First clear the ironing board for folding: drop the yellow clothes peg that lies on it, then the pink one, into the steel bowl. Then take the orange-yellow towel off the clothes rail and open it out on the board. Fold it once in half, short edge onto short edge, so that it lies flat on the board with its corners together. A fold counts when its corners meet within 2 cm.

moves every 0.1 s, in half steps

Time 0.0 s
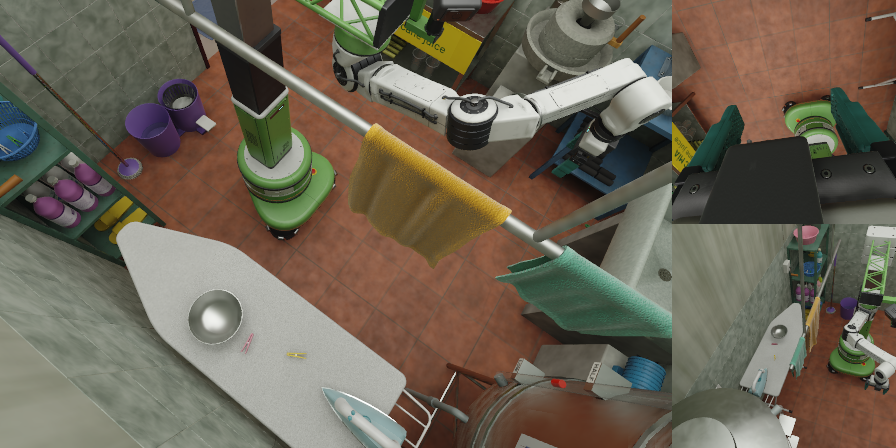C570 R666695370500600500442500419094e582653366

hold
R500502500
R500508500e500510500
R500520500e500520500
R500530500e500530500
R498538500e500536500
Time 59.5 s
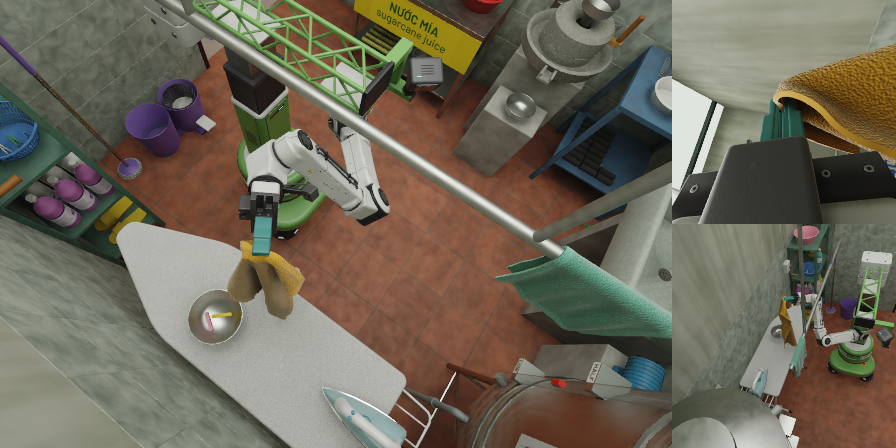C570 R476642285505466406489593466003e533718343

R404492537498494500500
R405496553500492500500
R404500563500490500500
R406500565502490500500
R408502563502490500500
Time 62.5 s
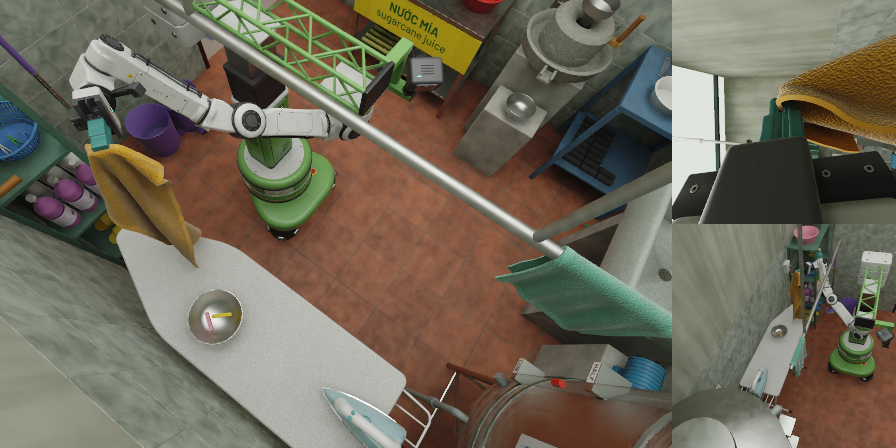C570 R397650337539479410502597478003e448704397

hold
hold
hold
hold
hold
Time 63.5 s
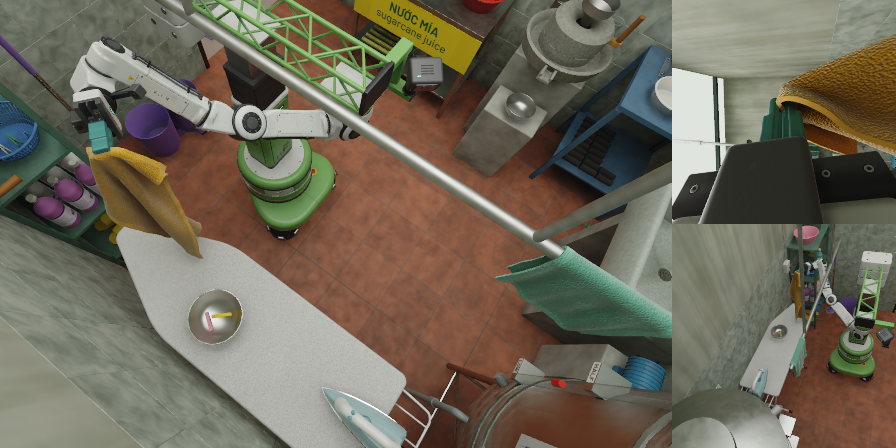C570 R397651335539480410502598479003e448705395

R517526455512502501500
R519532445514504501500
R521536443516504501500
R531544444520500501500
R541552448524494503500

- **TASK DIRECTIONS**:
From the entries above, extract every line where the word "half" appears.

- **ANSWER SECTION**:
First clear the ironing board for folding: drop the yellow clothes peg that lies on it, then the pink one, into the steel bowl. Then take the orange-yellow towel off the clothes rail and open it out on the board. Fold it once in half, short edge onto short edge, so that it lies flat on the board with its corners together. A fold counts when its corners meet within 2 cm.
moves every 0.1 s, in half steps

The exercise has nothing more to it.